It seems as if recently the Catholic church has been in the news more and more often, and this time thankfully it’s been positive press! It’s hard to believe but the pope’s death actually was a good thing for the Catholic Church–it has gotten the media to stop focusing on the negative’s taking place in the church (child sex abuse scandal’s, et al) and start focusing on a lot of the good things the Catholic church has done in the past few decades with John Paul II as Pope.
On Nightline this evening the talk focused on the Catholic Church and the upcoming search for a new pope as well as the the upcoming challenges the church will be facing throughout the world, especially in Latin America and Africa. Some of the statistics that they gave in regards to the church in these two regions were absolutely startling! In Africa at the turn of the century (1900) there were 11 million Catholics on the continent and today (2005) there are 148 million there, the numbers were very similar in Latin America as well. However, as they spoke of these numbers they began to mention one of the greatest challenges that the Catholic church is facing…Evangelicals, Pentecostals, and Muslims.
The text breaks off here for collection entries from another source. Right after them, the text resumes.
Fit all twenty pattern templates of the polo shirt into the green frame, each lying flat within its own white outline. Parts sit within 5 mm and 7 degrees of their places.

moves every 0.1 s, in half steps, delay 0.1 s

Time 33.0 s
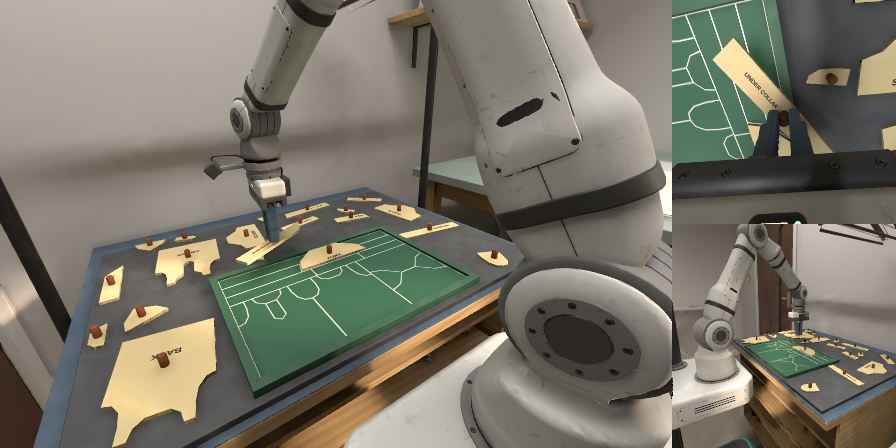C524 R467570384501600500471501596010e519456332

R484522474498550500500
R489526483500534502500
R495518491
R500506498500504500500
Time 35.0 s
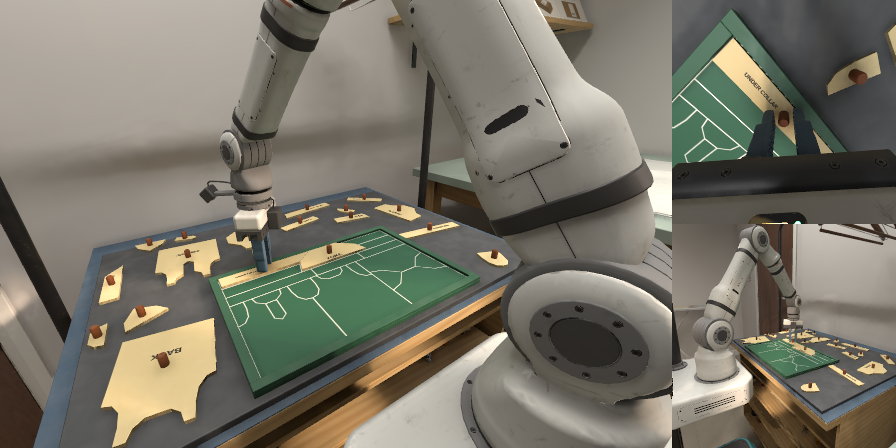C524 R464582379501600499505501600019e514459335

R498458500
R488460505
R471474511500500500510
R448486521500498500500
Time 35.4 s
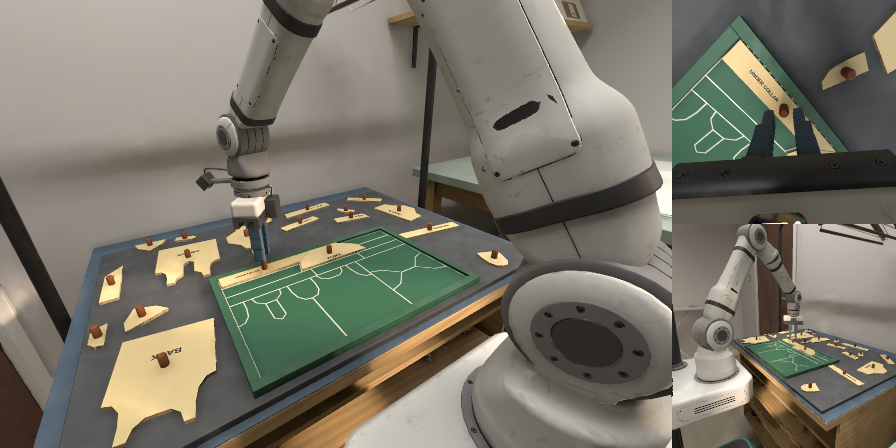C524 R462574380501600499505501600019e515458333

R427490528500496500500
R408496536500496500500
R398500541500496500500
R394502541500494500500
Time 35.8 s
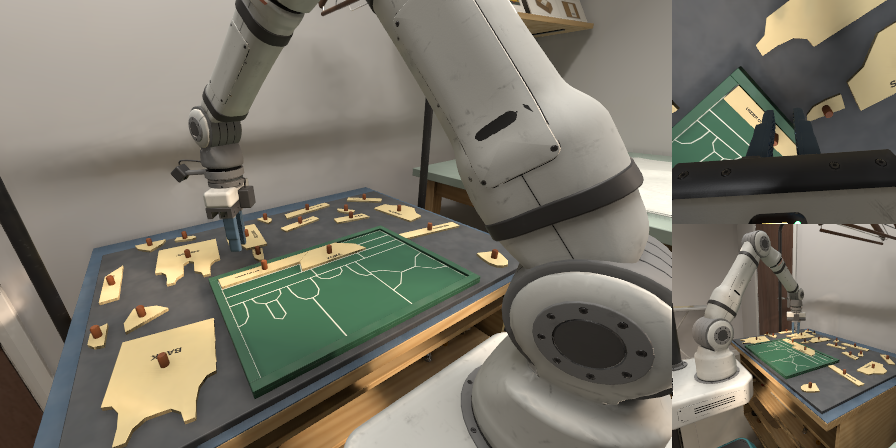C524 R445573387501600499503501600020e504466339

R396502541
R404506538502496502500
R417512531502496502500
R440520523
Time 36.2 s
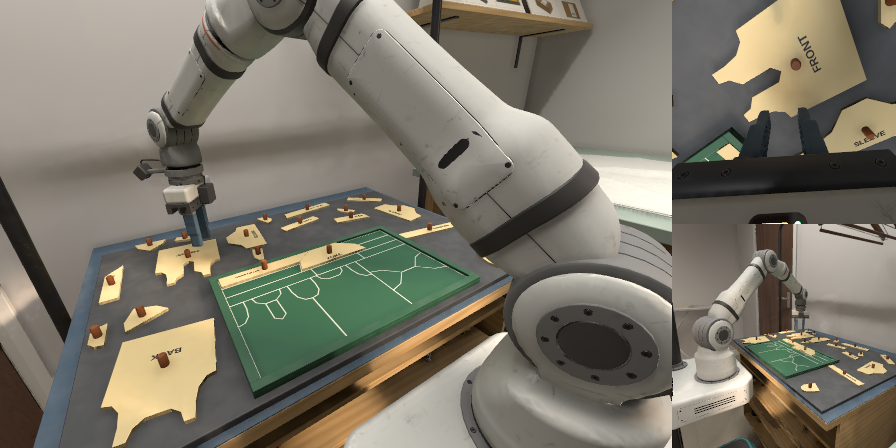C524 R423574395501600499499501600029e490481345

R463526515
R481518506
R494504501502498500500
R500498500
The report contained language that put these three at odds with one another saying that the Catholic church is losing ground to the Evangelicals, Pentecostals and Muslims. In fact, one reporter went on to say, “The competition for souls is fierce.” That line struck me as very odd. Now I can see the competition between the church and muslims being fierce because their theology on salvation is worlds a part, however I find it odd to see that same competition between the Catholic church and pentecostals/evangelicals. Aren’t we all one church? Didn’t Jesus pray for unity in the church in John 17? Didn’t Paul speak profusely to the church in Corinth about unity? I think that the world continues to notice a great separation in the church, and that’s not healthy. The world continues to see the church as competitors, trying to be bigger than the church next door as we compete to “win the most souls”.
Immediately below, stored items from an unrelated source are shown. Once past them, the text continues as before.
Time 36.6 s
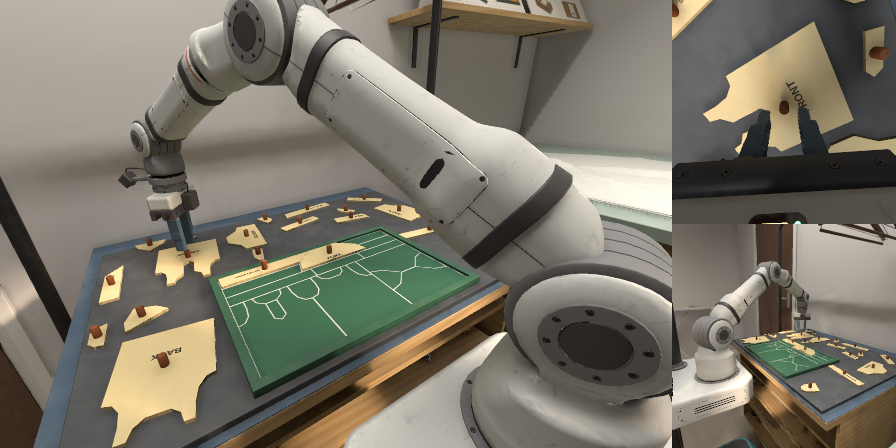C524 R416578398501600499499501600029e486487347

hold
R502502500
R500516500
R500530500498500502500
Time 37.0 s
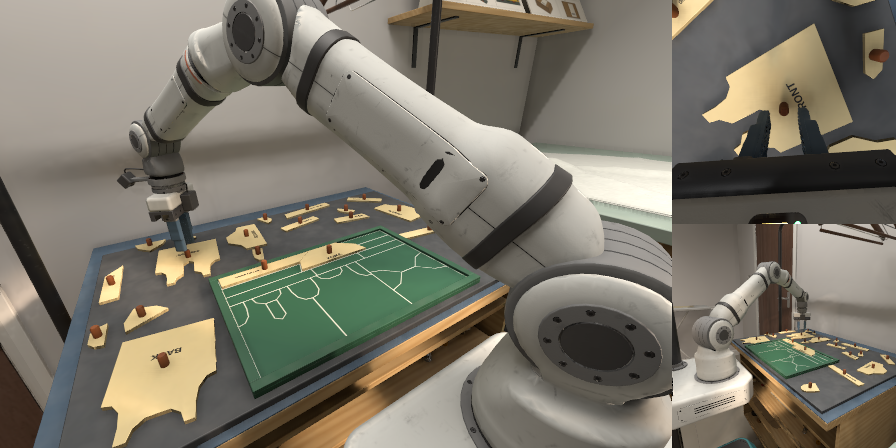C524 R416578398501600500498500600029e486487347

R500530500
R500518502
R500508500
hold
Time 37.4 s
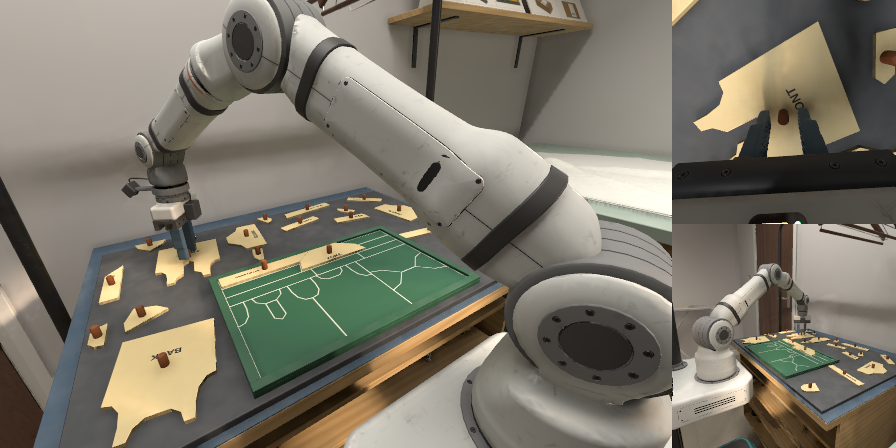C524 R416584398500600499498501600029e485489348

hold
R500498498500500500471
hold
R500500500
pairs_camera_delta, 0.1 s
I have noticed that the church’s “party lines” have been dug deeply into the ground by the generations that have preceeded mine, however I have also noticed that those lines seem to have no value or precedent to the generations that follow mine. More and more I notice college students, high school students and jr. high students visit everyone’s church no matter what the denomination and feel comfortable there. They’ll go wherever because it’s not a matter of Methodist, Catholic, Baptist, etc; it’s just the church, plain and simple.
I have a student that just recently started attending our Sunday night student gatherings and he fits in really well, everyone really likes him and in fact invited him to come with us to a summer conference that we attend annually. Well, he grew up in the Catholic church and his father has a problem with him attending this conference claiming that he’s “walking away from his faith.”
Our faiths (Catholic v. Protestant) both started in the same place. I’m sure that Martin Luther never intended to create a separation in the church like this, but rather was looking for reform, change in what he saw as wrong (indulgences, etc.). Why can’t the church go back to the days where we were actually united? Why can’t we begin to work together on things in order to help the world? The outpouring of aide for the victims of the tsunami was incredible, but imagine if the church had come together as a unified body, imagine what could have been done? A celebrity charity event may not have needed to happen… The church could have been celebrated, not the celebrities, God could have been glorified; not Madonna, et al.
Some day the church will wake up. Some day the church will rise from her days of discontent and unity, and the church will once again be a unified force for good in the world! Dare to dream with me?